Вы можете создавать и редактировать эксперименты в личных или общих пространствах.
Рабочий процесс
Прежде чем создавать эксперимент автоматизированного машинного обучения в Qlik Cloud Analytics, необходимо иметь четко сформулированный вопрос машинного обучения и подходящий набор данных для обучения, доступный в каталоге. Для получения дополнительной информации см. Формулирование задач машинного обучения и Подготовка набора данных к обучению.
Следующие шаги описывают рабочий процесс эксперимента.
- Создание эксперимента
Создайте новый эксперимент в Qlik Cloud. Добавьте его в общее пространство, если хотите работать совместно.
- Настройка эксперимента
Выберите цель для прогнозирования и характеристики для поддержки прогноза.
- Запуск обучения
Запустите обучение первой версии вашего эксперимента.

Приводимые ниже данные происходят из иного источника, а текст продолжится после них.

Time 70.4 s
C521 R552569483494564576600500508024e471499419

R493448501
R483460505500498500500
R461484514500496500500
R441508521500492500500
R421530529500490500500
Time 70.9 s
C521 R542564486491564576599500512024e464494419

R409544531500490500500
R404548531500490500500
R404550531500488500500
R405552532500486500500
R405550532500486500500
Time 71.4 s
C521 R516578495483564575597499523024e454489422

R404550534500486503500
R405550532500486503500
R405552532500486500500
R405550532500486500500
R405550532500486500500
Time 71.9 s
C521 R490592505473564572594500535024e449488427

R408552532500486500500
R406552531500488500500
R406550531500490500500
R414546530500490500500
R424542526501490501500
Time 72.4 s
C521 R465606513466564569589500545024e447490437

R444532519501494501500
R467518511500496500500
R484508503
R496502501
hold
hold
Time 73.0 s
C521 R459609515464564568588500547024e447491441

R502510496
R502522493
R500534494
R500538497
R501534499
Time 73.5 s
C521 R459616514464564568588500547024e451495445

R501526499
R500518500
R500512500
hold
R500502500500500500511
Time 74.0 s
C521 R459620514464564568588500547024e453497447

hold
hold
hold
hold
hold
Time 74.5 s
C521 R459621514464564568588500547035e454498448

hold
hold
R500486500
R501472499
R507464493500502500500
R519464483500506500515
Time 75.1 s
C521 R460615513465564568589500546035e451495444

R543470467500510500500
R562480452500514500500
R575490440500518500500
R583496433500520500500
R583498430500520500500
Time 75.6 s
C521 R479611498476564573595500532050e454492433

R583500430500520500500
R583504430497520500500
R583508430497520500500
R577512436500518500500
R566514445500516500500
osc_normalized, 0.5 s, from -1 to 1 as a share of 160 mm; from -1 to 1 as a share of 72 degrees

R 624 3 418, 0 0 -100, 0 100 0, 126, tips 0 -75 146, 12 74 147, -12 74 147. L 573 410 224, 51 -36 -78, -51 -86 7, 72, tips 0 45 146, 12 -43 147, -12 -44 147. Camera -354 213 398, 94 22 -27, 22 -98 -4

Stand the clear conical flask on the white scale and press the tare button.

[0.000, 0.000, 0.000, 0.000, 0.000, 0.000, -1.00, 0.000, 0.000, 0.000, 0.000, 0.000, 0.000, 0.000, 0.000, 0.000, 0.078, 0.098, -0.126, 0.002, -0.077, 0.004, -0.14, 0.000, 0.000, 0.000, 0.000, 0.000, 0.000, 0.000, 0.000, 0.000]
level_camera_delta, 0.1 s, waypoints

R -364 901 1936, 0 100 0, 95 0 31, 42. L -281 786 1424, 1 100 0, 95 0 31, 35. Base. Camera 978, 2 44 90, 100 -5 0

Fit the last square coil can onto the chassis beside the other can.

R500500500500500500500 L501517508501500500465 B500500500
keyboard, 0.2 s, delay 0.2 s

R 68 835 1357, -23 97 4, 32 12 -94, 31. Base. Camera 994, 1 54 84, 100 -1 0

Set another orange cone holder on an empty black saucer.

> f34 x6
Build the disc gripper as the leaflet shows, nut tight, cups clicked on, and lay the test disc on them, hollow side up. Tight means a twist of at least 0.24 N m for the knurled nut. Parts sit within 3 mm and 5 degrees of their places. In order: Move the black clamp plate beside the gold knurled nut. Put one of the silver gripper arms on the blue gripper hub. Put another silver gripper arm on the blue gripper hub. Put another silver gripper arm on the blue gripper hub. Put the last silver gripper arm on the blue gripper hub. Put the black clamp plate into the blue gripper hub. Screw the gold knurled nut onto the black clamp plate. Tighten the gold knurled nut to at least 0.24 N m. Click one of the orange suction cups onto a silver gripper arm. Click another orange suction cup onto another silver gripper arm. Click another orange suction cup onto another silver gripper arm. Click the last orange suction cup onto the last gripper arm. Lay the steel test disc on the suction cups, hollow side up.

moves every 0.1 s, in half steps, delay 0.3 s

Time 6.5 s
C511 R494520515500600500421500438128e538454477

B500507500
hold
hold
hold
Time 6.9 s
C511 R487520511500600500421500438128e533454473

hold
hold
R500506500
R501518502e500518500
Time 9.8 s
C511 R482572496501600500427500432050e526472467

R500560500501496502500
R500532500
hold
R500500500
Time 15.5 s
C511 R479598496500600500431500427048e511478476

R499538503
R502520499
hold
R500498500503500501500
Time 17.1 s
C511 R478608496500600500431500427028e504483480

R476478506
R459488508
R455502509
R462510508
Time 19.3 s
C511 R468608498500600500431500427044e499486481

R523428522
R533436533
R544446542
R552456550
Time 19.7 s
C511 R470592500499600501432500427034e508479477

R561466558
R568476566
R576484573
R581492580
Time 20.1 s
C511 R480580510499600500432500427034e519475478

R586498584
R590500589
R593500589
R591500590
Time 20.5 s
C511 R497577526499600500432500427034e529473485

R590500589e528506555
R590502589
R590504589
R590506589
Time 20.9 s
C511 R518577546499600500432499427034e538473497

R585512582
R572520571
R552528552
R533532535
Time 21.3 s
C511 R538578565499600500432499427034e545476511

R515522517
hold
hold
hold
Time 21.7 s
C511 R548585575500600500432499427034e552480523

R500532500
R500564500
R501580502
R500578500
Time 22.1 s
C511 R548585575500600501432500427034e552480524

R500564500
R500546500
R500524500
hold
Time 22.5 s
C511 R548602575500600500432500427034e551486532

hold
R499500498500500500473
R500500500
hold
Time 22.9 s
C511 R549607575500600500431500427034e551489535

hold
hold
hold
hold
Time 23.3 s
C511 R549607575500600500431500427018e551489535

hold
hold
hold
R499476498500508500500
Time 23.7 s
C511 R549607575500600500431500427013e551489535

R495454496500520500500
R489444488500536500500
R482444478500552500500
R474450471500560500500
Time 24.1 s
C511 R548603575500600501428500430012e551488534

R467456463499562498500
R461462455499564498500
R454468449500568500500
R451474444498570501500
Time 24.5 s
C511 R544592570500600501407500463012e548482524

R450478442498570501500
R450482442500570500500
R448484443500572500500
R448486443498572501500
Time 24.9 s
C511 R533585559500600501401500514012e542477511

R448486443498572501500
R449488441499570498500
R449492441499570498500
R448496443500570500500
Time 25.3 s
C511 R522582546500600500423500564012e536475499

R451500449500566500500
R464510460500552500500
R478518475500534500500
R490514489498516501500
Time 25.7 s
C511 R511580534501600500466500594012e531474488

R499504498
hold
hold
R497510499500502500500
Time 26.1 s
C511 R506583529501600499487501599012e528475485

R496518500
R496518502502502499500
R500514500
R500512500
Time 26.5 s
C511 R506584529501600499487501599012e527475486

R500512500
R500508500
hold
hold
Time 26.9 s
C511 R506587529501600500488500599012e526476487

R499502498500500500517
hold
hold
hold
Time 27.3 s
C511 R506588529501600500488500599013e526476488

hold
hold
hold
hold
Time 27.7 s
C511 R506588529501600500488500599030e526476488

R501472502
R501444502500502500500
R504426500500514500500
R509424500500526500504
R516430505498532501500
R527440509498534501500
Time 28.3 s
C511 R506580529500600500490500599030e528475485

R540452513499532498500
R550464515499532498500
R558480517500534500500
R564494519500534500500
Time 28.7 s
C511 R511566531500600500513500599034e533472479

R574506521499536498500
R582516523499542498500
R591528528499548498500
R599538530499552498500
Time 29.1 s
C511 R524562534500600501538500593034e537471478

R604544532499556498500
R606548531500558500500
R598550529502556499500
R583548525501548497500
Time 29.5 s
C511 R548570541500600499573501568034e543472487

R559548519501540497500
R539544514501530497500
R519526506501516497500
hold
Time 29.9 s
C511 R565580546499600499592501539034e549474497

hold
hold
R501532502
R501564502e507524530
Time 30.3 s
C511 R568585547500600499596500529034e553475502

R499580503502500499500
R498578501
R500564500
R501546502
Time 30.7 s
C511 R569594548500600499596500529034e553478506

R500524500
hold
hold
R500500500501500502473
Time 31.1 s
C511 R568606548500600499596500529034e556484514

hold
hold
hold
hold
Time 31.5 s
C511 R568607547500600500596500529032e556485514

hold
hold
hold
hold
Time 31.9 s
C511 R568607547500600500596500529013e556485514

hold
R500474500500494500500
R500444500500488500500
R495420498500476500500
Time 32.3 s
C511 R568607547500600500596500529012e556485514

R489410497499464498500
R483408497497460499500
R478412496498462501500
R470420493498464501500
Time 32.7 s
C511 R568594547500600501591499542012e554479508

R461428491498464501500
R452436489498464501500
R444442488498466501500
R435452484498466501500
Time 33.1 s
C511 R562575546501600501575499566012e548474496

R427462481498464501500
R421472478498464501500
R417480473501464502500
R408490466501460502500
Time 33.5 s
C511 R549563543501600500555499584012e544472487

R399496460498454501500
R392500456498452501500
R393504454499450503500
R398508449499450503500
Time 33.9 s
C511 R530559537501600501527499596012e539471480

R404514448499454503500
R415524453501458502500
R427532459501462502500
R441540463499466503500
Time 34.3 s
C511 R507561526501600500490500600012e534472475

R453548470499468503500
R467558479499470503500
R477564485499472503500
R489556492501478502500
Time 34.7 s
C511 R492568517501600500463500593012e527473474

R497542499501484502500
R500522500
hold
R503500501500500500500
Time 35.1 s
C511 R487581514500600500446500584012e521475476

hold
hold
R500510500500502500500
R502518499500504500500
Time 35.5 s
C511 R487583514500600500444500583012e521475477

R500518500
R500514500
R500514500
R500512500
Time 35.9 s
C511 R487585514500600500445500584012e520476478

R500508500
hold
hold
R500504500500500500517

- Проверка рекомендованных моделей
Проверьте, как прошло обучение модели, и оцените модели, которые были вам рекомендованы. Используйте встроенные инструменты для анализа сводок обучения и встроенной аналитики, которые предлагают аналитическую информацию на уровне эксперимента, версии и модели.
Если требуется дальнейшая доработка, вы можете настроить последующие версии эксперимента. Настройте параметры, такие как характеристики и алгоритмы, и переобучайте новые версии эксперимента, пока не получите хорошую модель.
- Развертывание модели
Когда у вас будет хорошая модель, пришло время развернуть ее и начать делать прогнозы.
Требования и разрешения
Для получения информации о необходимых ролях в пространстве для работы с экспериментами машинного обучения в общих пространствах см.:
Если вы являетесь администратором, см. Кто может работать с Qlik Predict для получения полного обзора необходимых разрешений пользователей для работы с экспериментами машинного обучения.
Просмотр происхождения и анализа влияния
С помощью инструментов Происхождение и Анализ влияния в Qlik Cloud можно анализировать следующее:
-
Источники эксперимента машинного обучения и данные, используемые для обучения каждой модели.
-
Как эксперимент машинного обучения и его результаты используются в последующем контенте в Qlik Cloud.